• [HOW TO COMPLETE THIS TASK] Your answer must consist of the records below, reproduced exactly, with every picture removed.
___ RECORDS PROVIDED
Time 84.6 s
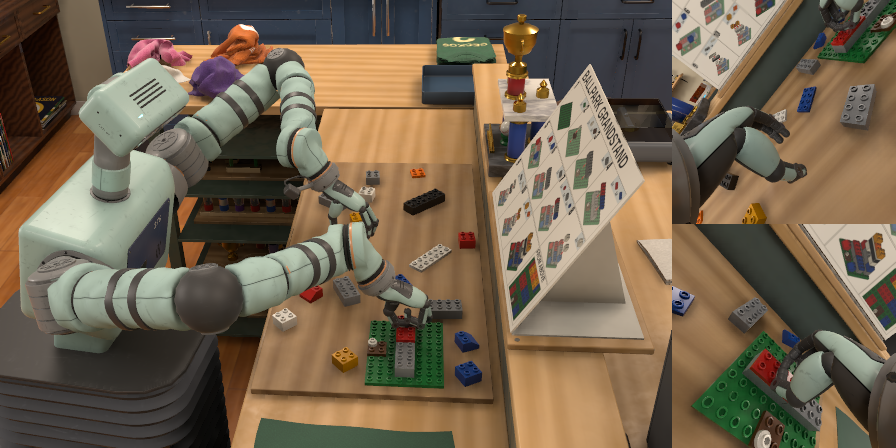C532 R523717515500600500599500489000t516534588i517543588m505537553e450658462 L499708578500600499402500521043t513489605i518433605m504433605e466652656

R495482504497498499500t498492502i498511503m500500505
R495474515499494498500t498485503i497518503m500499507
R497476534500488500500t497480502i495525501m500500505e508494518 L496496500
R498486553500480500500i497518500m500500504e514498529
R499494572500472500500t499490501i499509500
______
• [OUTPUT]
Time 84.6 s
C532 R523717515500600500599500489000t516534588i517543588m505537553e450658462 L499708578500600499402500521043t513489605i518433605m504433605e466652656

R495482504497498499500t498492502i498511503m500500505
R495474515499494498500t498485503i497518503m500499507
R497476534500488500500t497480502i495525501m500500505e508494518 L496496500
R498486553500480500500i497518500m500500504e514498529
R499494572500472500500t499490501i499509500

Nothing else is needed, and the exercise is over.